Même en supputant que le taux reste stable (hypothèse improbable), il faudrait un multiple de moins de dix fois les bénéfices (avec option de croissance) pour qu’un investissement à risque (une action) en Russie devienne théoriquement attractif – qu’il propose un rendement supérieur au taux sans risque. 

Bulles de Crédit

Mythe : des pays comme l’Afrique du Sud ou la Turquie sont promis à un avenir radieux. Réalité : en Afrique du Sud, l’endettement des ménages atteint des niveaux toujours plus stratosphériques. L’évidence commande qu’il deviendra bientôt impossible soit de rembourser, soit de consommer – et encore moins faire les deux en même temps.

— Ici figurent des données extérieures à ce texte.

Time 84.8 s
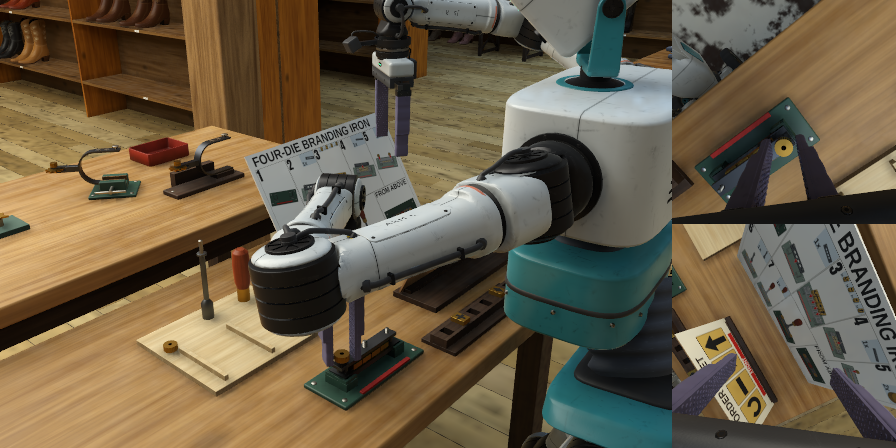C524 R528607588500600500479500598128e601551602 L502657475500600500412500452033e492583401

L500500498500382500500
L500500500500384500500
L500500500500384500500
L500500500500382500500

Les prêts subprimes (souscrits par des emprunteurs à peine solvables) y ont triplé depuis 2009, et il est courant qu’un ménage paie des intérêts égaux ou supérieurs à la moitié de son revenu, nonobstant l’aberration. Un des anciens dirigeants de l’African Bank estime d’ailleurs que la moitié des prêts dits subprimes sont en risque de défaut immédiat. En d’autres termes, la situation sud-africaine est pire que celle qui prévalait aux Etats-Unis en 2007. Un exploit !

Le problème est identique en Turquie. L’endettement du secteur privé et des ménages y croît de 30 % par an, et les prêts en défaut ont doublé ces dernières années. Le rapport prix/bénéfices du marché actions était il y a peu encore de 11 (en haut de cycle!) avec un taux sans risque à 10 %… Dès lors, comment s’étonner qu’un investissement y ait produit un retour négatif depuis 2013 ?

Sachant de plus que la lire turque s’est significativement dépréciée face au dollar et à l’euro, la débandade n’en est que plus douloureuse pour l’investisseur européen ou américain…

Exemple Japonais

Souvenons-nous du Japon, l’ancien pays émergent considéré dans les années 70 comme l’exemple économique à suivre : les taux directeurs y restèrent élevés durant la phase de croissance – à plus de 9 % en 1975 – comme ceux des BRIC aujourd’hui. Suite à l’explosion de la bulle de crédit à la fin des années 80, l’indice Nikkei chute de moitié, avant de perdre encore 75% dans la décennie qui suivit.

Que fit la Banque du Japon ? Elle baissa les taux – avec l’espoir de redynamiser le crédit et les exportations – jusqu’à moins de 1% dans le courant de l’année 1999.

Craintif quand la foule est cupide, cupide quand la foule est craintive : avec un taux sans risque au plancher, Warren Buffett lui-même s’était mis à acheter des net-net (sociétés qui cotent sous la valeur de leur actif courant net de toutes dettes et créances) japonaises, sur lesquelles il a ensuite réalisé d’excellents retours.

L’histoire ne se répète pas, mais elle rime. Investir dans les pays dits émergents est une problématique complexe, dont l’étude et la mise en pratique ne saurait souffrir des habituelles évidences relayées par les médias et autres conseillers financiers peu scrupuleux et jamais désintéressés.